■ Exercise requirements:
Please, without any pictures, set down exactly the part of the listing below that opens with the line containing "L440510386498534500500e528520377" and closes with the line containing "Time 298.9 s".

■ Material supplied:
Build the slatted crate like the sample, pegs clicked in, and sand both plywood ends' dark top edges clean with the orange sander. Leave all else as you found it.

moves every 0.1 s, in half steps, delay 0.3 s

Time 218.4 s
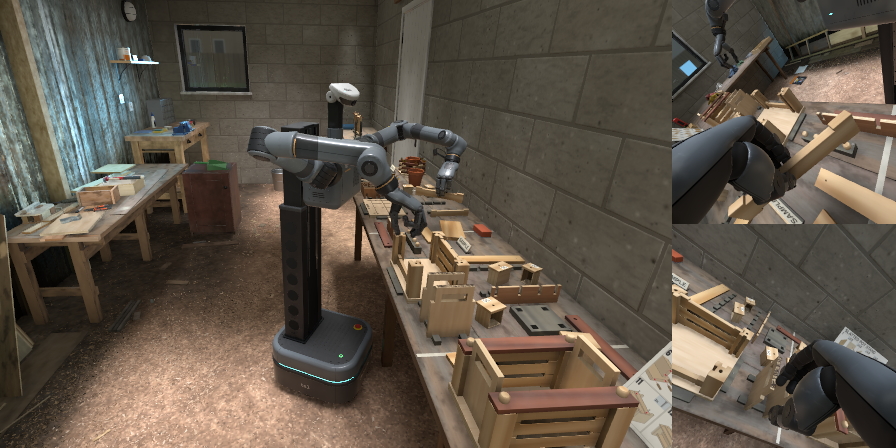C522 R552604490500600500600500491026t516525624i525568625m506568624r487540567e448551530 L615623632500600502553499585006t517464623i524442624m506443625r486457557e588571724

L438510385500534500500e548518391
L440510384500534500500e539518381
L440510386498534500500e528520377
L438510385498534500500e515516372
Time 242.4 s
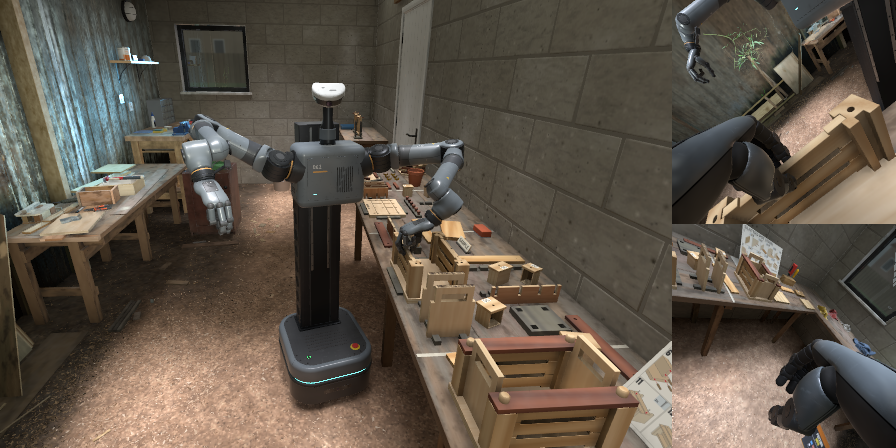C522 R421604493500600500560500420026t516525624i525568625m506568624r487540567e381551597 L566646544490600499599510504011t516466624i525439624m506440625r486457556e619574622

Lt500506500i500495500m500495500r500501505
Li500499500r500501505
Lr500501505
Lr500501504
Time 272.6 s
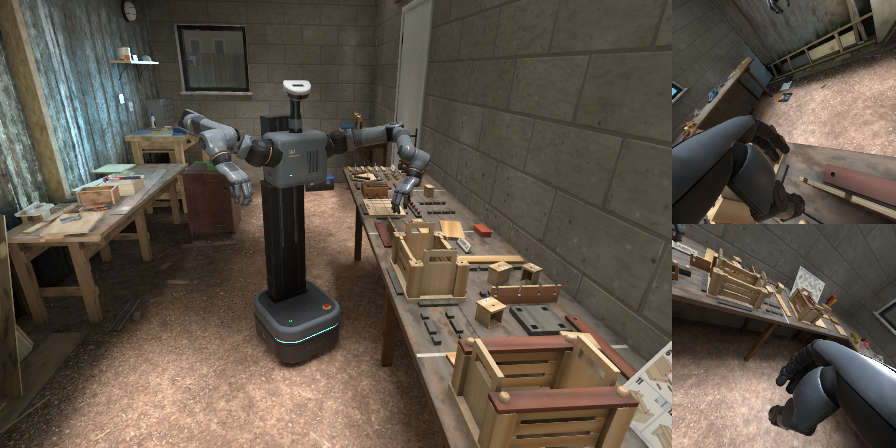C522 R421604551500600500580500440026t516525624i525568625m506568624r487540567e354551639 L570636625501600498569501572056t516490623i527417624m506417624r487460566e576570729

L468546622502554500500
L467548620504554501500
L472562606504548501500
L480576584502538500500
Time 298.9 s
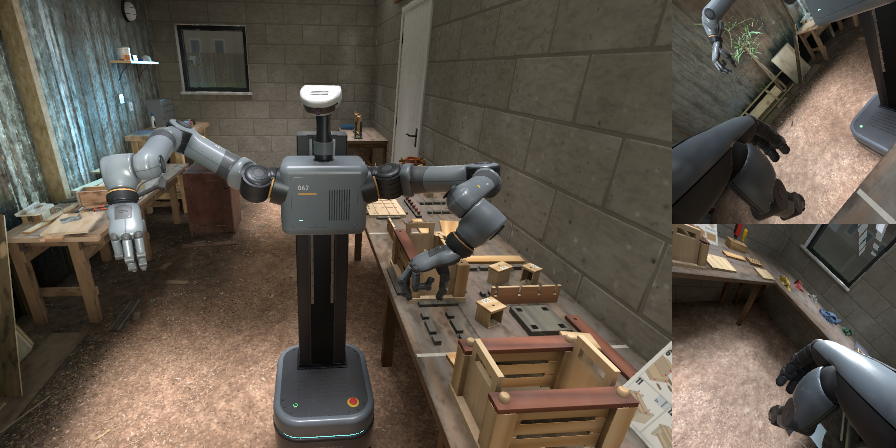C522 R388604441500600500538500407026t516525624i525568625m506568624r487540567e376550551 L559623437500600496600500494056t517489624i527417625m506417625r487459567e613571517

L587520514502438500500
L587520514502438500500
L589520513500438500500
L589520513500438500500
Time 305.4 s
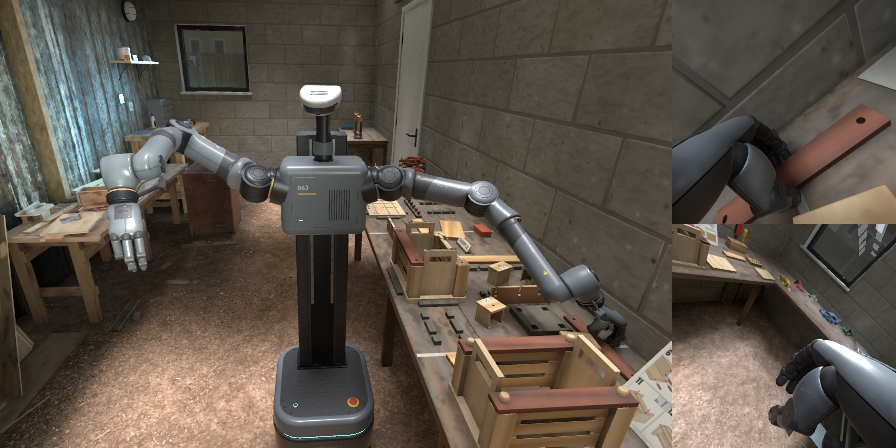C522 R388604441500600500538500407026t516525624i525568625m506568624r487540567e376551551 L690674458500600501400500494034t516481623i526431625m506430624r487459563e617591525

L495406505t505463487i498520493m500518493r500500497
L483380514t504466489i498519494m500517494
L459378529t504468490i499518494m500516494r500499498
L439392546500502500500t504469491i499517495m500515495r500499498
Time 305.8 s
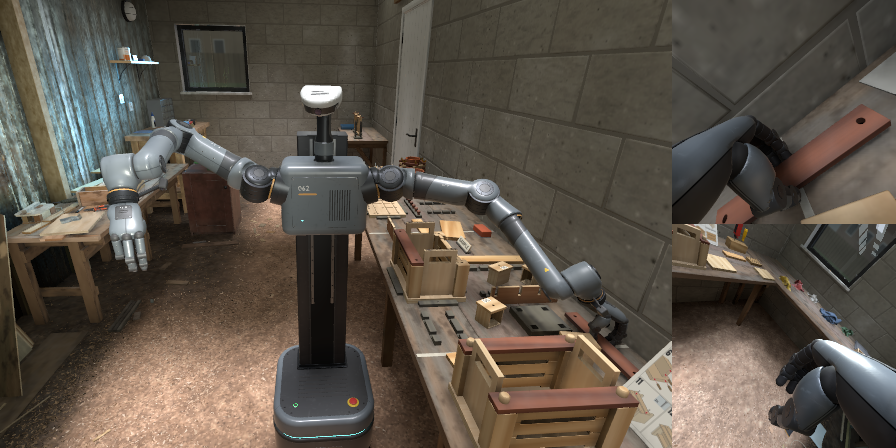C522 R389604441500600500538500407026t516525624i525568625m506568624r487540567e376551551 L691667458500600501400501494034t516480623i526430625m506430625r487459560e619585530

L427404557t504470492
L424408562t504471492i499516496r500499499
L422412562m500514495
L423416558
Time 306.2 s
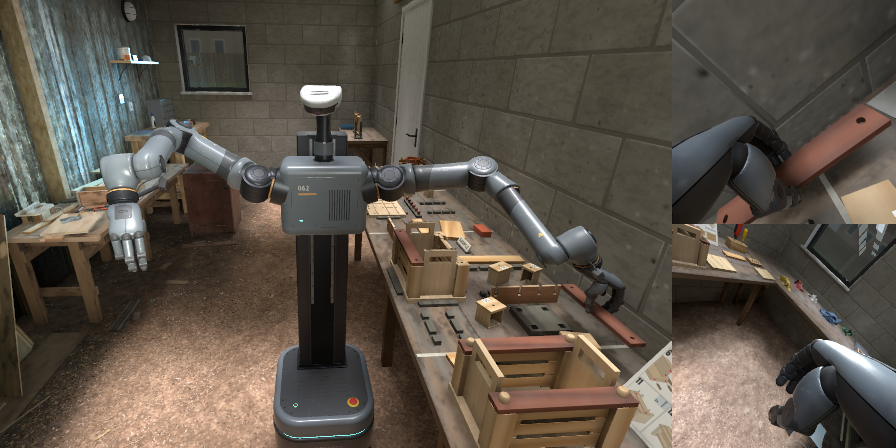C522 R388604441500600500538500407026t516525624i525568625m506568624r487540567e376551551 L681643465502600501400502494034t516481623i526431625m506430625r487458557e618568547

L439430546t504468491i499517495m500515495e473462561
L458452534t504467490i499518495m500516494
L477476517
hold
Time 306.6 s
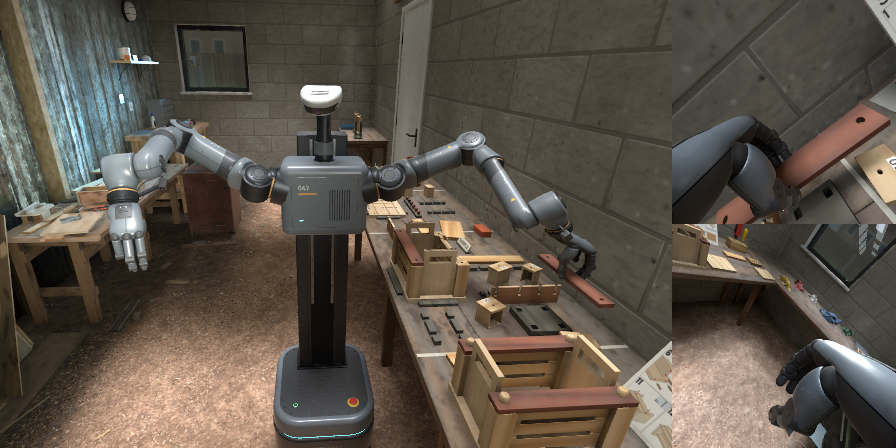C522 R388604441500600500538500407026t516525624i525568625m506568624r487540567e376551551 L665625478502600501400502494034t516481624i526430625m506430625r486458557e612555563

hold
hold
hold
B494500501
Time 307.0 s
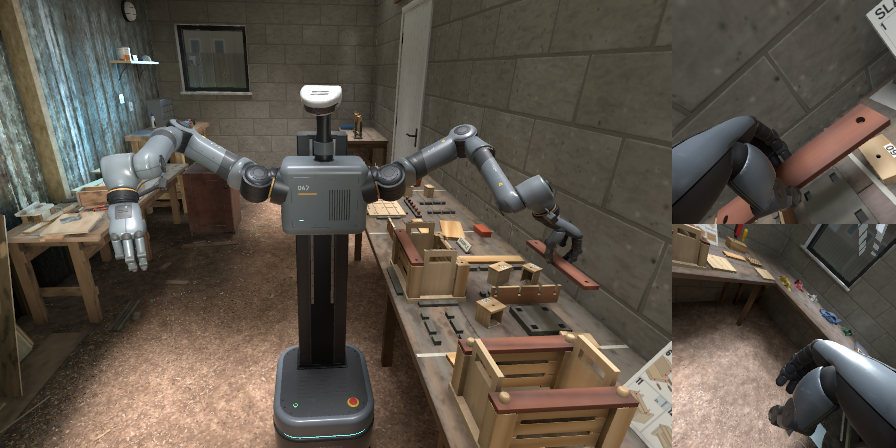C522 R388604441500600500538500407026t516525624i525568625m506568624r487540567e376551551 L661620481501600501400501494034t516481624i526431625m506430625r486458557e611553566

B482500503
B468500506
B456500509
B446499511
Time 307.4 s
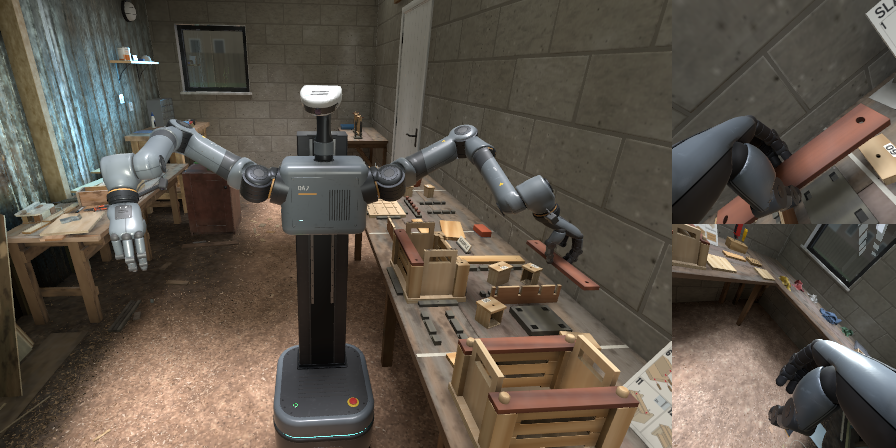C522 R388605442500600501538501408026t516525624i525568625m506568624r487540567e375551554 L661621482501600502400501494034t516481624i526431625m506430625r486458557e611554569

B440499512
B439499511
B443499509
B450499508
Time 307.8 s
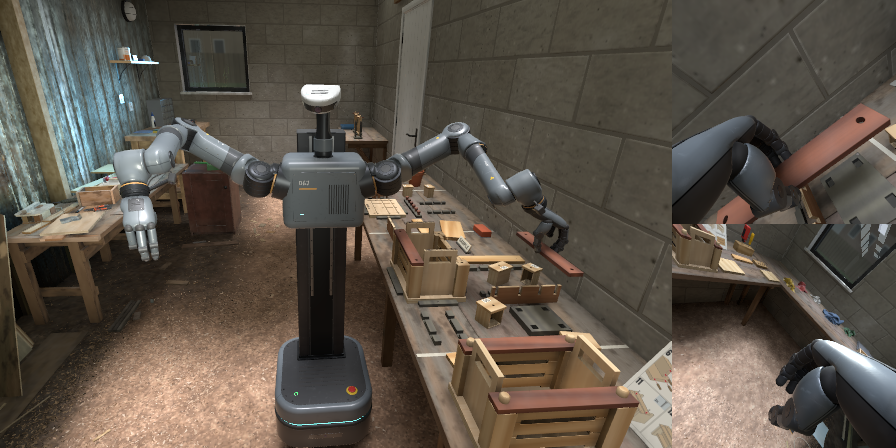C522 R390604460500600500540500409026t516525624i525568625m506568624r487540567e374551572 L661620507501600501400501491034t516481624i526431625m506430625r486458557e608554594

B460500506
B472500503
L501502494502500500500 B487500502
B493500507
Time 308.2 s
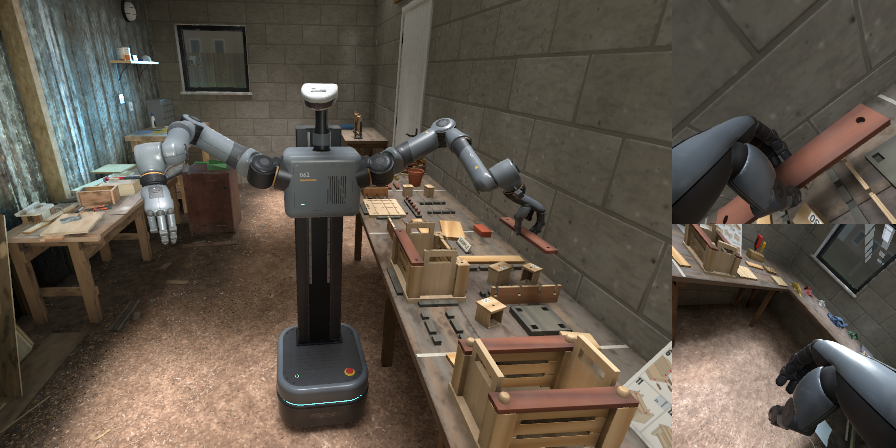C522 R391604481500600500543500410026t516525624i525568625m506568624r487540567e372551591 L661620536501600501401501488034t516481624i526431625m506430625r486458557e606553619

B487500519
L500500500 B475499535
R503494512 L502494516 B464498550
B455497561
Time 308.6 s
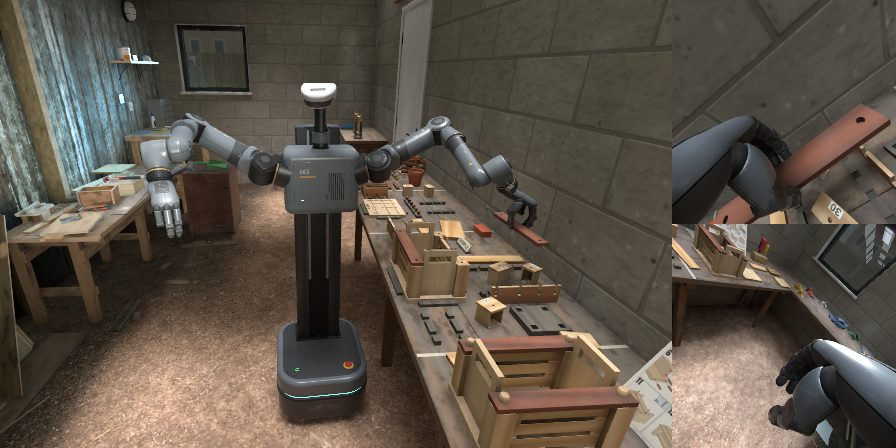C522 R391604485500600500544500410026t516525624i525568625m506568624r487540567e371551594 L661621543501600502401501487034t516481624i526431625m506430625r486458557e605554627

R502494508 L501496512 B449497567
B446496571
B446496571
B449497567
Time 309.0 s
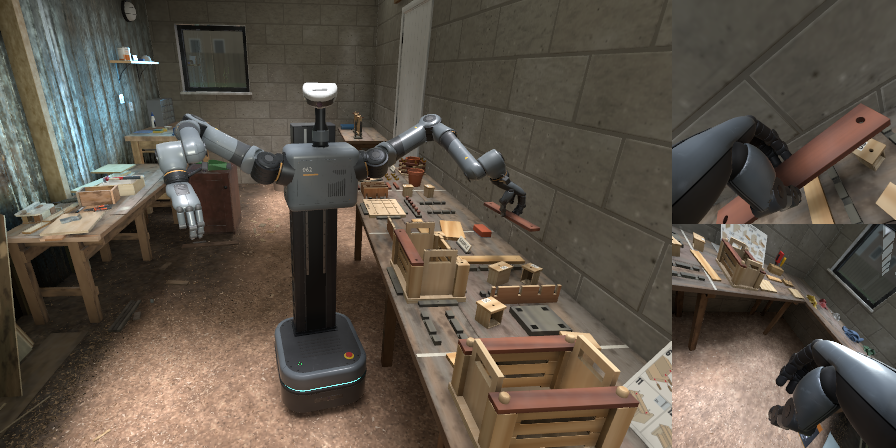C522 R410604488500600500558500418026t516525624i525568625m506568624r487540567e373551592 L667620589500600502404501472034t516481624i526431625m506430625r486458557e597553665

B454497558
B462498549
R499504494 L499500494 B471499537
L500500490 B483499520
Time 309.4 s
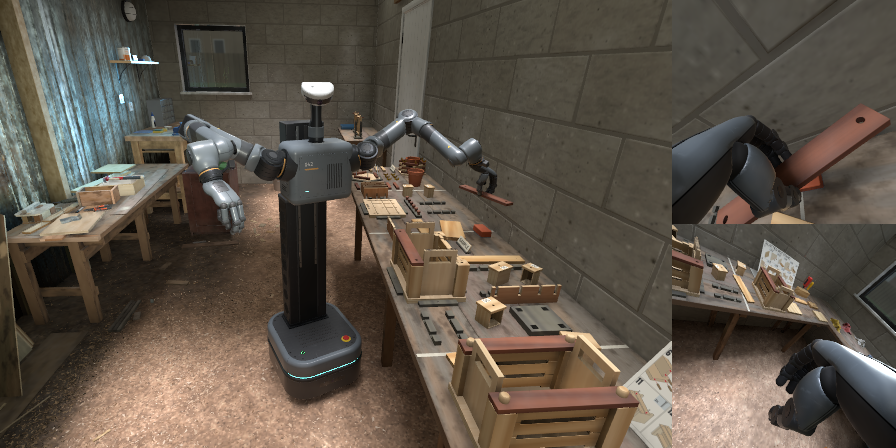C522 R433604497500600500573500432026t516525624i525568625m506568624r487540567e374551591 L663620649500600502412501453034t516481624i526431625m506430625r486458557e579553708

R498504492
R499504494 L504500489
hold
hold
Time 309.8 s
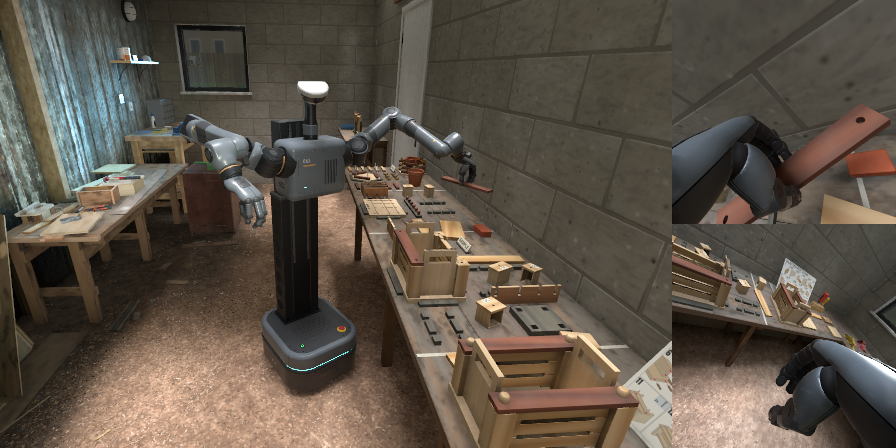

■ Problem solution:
L440510386498534500500e528520377
L438510385498534500500e515516372
Time 242.4 s
C522 R421604493500600500560500420026t516525624i525568625m506568624r487540567e381551597 L566646544490600499599510504011t516466624i525439624m506440625r486457556e619574622

Lt500506500i500495500m500495500r500501505
Li500499500r500501505
Lr500501505
Lr500501504
Time 272.6 s
C522 R421604551500600500580500440026t516525624i525568625m506568624r487540567e354551639 L570636625501600498569501572056t516490623i527417624m506417624r487460566e576570729

L468546622502554500500
L467548620504554501500
L472562606504548501500
L480576584502538500500
Time 298.9 s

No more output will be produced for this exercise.